A fusão de suas maiores paixões, apoiada pelo amigo e mentor Luiz Paulo Conde, resultou numa iniciativa única: a marcante, excepcional experiência do Centro de Arquitetura e Urbanismo do Rio de Janeiro (hoje sendo ressuscitado pela discípula e amiga Maria Helena Salomon), onde finalmente pôde trabalhar de maneira condizente com suas propostas, resultando numa série de exposições e publicações memoráveis: Le Corbusier, Jorge Machado Moreira, Art Déco, Piranesi, a cartografia urbana carioca, foram alguns dos temas aos quais seu talento como curador e editor – e seu notório perfeccionismo – deram o devido relevo. Brindou ainda o Rio coordenando exemplar coleção de guias de arquitetura. Além de suas realizações anteriores, como o Núcleo de Pesquisa e Documentação da FAU UFRJ, resguardando preciosos acervos de desenhos – Jorge Moreira, Morales de los Rios, Carlos Leão etc. – e os trabalhos escolares da ENBA, incluindo os de Affonso Reidy, Attílio Corrêa Lima e muitos outros; a criação de periódicos de alto nível como a Arquitetura Revista e a Gávea, a passagem pelo Inepac, pelas assessorias da Secretaria de Urbanismo e da Prefeitura, a Diretoria de Museus do Estado...

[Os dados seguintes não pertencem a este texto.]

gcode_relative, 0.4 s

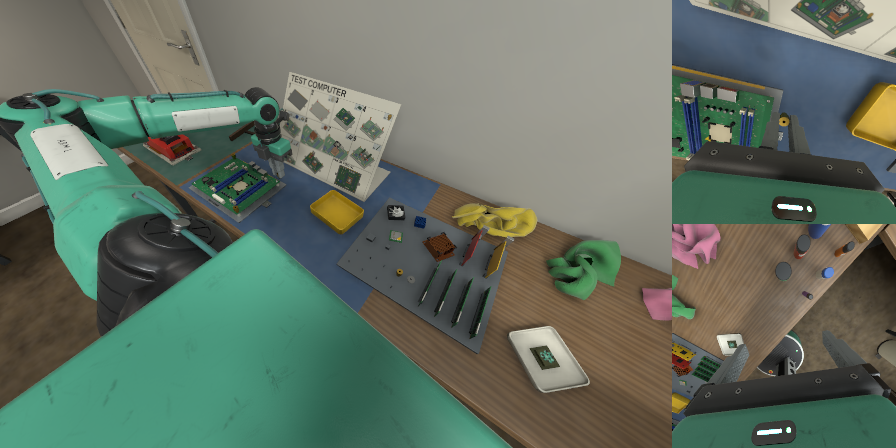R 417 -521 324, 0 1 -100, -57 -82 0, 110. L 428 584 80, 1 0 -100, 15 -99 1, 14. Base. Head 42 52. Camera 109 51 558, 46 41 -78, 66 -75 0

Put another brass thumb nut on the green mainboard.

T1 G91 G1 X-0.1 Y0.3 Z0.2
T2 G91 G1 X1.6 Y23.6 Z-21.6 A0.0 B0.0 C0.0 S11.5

Tanto brilho, contudo, era tolhido por uma postura tão discreta, que preferia sempre refletir-se em autorias compartilhadas e realizações coletivas, e lhe fez refugar a projeção, os títulos universitários e os créditos que inegavelmente merecia. Assim, o alcance efetivo de sua obra ainda está por ser devidamente reconhecido.
Talvez o melhor título que tenha angariado seja o de amigo, e a amizade tenha sido seu talento maior. Todos os que o conheceram de perto sabem do raro privilégio que era a convivência, as conversas, o contato social com Jorge. Mestre da conversa, desenvolto em qualquer assunto, combinava sua vasta e variada cultura com uma proverbial ironia que a nada perdoava; ao mesmo tempo, trazia de sua bagagem aristocrática um cavalheirismo e uma lealdade das que não se encontram mais, e que o tornaram presença requisitada nos círculos relativamente restritos que souberam apreciar seu valor. E nestes consolidou relações muito especiais, somando extensa gama de amigos fiéis – sua grande riqueza, enriquecidos a sua vez por esse contato – quem sabe, sua melhor lição e seu maior legado.

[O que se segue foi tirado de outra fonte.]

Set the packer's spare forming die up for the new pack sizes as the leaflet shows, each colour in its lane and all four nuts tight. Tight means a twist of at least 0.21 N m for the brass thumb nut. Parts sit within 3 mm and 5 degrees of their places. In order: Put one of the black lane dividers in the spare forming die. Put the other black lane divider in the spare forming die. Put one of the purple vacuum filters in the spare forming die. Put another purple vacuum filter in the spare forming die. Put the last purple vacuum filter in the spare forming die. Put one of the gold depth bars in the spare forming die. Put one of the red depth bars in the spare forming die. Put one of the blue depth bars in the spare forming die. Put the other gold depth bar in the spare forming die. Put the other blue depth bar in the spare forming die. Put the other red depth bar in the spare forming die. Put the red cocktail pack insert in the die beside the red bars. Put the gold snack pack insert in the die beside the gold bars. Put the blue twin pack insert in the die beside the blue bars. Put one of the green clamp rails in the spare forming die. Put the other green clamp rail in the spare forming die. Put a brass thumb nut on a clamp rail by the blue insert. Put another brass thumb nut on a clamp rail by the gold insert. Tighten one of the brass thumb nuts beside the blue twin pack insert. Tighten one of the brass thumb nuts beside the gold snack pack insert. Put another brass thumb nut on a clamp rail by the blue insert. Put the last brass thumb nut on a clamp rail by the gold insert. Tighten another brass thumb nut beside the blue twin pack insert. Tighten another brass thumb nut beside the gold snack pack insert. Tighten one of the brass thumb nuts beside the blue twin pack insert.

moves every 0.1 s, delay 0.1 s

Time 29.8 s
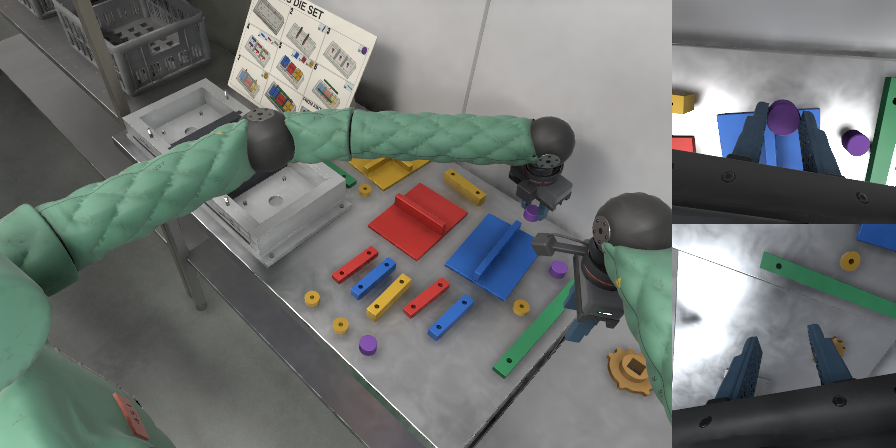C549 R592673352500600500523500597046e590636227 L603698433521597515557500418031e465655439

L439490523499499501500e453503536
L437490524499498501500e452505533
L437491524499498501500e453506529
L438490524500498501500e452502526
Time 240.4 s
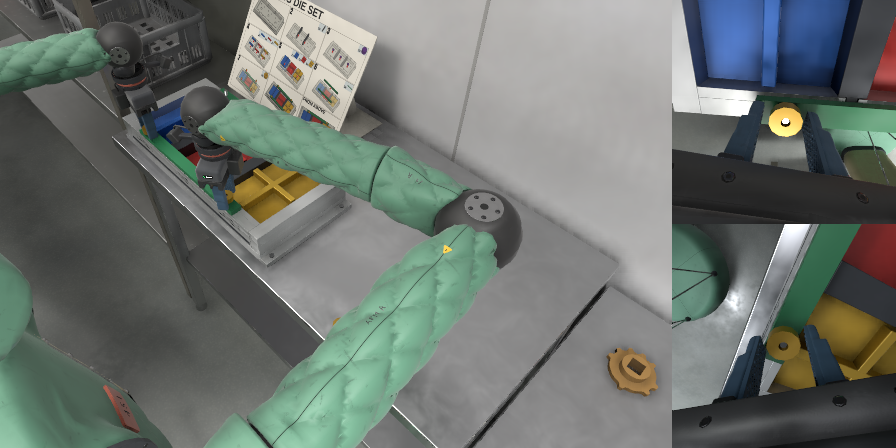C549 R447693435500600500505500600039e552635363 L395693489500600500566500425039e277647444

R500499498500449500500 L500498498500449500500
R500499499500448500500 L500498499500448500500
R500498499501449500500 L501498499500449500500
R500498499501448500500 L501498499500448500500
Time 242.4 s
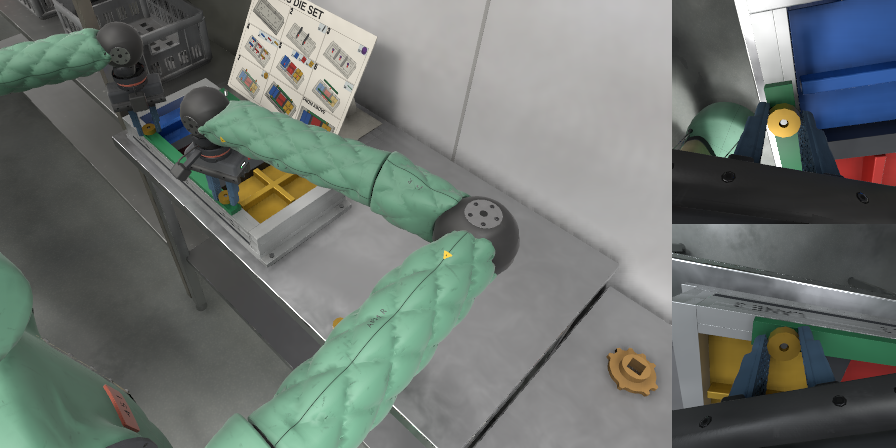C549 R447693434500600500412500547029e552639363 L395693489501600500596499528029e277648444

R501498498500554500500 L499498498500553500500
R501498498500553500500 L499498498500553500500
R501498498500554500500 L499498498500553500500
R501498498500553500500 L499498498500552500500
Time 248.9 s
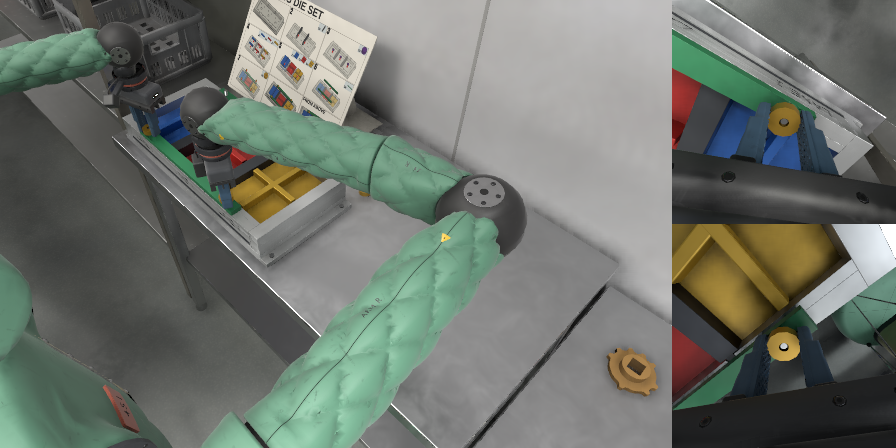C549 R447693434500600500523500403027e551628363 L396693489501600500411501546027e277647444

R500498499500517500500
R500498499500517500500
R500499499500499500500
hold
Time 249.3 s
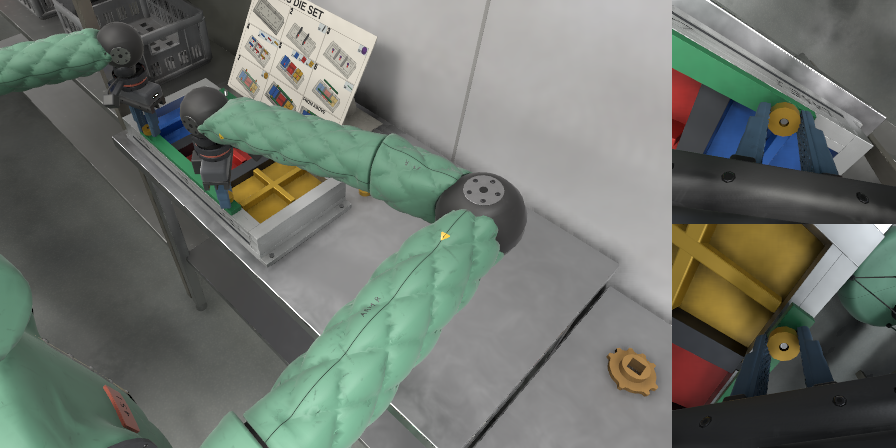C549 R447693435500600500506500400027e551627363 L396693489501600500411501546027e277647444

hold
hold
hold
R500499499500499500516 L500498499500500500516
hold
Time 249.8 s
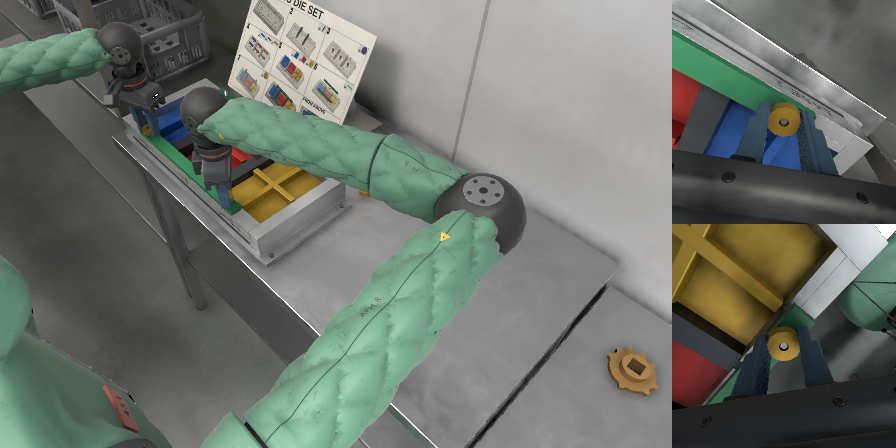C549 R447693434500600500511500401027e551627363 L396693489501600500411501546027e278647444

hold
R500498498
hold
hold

Penso que terei sempre a memória dessa convivência como uma herança muito vívida, um cabedal de momentos memoráveis, de conversas deliciosamente leves ou extremamente sérias, de visitas a edifícios ou sítios urbanos, de passeios pelo Rio ou alhures iluminados por seus comentários imperdíveis; associados àquela figura altiva, terna, ora tímida, ora enérgica, ora bronqueando, ora elogiando, às vezes impaciente, mas sempre revertendo à paciência infinita dos verdadeiros mestres – o nosso querido, brilhante, insubstituível Jorge.
sobre o autor
Candido Malta Campos Neto, arquiteto, é doutor pela FAU USP e professor do Programa de Pós-Graduação em Arquitetura e Urbanismo da Universidade Presbiteriana Mackenzie. Foi um dos pesquisadores do Guia da arquitetura moderna do Rio de Janeiro, organanizado por Jorge Czajkowski.